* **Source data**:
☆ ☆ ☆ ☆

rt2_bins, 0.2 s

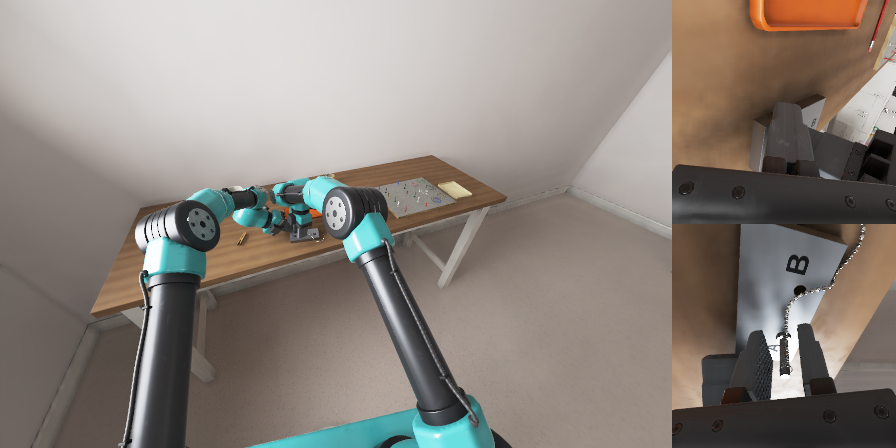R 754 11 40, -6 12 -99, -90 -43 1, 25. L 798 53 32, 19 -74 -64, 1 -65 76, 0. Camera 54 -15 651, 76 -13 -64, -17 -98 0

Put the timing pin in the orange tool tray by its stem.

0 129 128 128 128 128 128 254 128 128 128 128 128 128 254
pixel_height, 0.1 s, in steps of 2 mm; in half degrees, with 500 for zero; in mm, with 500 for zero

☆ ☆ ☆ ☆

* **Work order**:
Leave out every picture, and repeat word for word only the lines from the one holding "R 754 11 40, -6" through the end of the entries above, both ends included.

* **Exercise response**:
R 754 11 40, -6 12 -99, -90 -43 1, 25. L 798 53 32, 19 -74 -64, 1 -65 76, 0. Camera 54 -15 651, 76 -13 -64, -17 -98 0

Put the timing pin in the orange tool tray by its stem.

0 129 128 128 128 128 128 254 128 128 128 128 128 128 254
pixel_height, 0.1 s, in steps of 2 mm; in half degrees, with 500 for zero; in mm, with 500 for zero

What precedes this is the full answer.